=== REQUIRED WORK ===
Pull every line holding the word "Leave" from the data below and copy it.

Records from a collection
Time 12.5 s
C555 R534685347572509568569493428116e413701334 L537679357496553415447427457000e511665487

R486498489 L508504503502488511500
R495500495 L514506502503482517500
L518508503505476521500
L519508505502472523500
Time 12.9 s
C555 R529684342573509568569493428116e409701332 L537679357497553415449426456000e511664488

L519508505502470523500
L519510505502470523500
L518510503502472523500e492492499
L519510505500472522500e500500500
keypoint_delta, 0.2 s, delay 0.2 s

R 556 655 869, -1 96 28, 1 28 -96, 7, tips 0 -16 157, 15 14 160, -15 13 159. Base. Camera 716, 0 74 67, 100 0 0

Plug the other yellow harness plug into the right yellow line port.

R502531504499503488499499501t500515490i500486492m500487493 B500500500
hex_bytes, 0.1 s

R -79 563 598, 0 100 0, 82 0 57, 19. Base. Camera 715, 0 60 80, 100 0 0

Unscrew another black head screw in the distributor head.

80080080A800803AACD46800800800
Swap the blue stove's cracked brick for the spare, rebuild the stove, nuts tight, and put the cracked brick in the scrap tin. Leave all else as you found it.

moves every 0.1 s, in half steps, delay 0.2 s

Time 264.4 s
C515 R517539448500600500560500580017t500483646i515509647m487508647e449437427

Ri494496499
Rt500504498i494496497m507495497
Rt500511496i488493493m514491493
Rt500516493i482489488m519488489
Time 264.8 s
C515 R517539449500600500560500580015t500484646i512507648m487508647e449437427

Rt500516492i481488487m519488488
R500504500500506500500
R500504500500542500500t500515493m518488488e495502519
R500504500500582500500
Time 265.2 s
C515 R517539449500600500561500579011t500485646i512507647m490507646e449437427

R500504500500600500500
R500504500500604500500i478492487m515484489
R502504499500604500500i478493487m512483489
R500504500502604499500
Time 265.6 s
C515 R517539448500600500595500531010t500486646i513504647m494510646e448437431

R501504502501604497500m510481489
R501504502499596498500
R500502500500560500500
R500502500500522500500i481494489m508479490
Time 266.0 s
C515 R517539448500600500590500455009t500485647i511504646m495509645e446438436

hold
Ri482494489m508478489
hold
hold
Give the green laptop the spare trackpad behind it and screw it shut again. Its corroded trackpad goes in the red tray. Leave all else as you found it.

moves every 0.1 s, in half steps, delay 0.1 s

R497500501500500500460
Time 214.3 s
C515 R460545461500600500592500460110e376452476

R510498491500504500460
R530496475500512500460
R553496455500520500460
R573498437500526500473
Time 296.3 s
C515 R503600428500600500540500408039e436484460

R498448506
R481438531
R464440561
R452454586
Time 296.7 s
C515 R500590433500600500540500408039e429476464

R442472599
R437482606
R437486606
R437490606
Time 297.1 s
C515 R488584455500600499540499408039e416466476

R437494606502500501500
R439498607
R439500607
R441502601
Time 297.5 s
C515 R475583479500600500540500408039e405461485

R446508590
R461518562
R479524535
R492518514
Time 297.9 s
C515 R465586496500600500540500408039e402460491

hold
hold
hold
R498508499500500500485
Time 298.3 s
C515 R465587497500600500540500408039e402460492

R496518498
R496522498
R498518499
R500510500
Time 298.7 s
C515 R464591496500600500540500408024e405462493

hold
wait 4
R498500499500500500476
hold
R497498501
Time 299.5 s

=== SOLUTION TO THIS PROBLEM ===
Swap the blue stove's cracked brick for the spare, rebuild the stove, nuts tight, and put the cracked brick in the scrap tin. Leave all else as you found it.
Give the green laptop the spare trackpad behind it and screw it shut again. Its corroded trackpad goes in the red tray. Leave all else as you found it.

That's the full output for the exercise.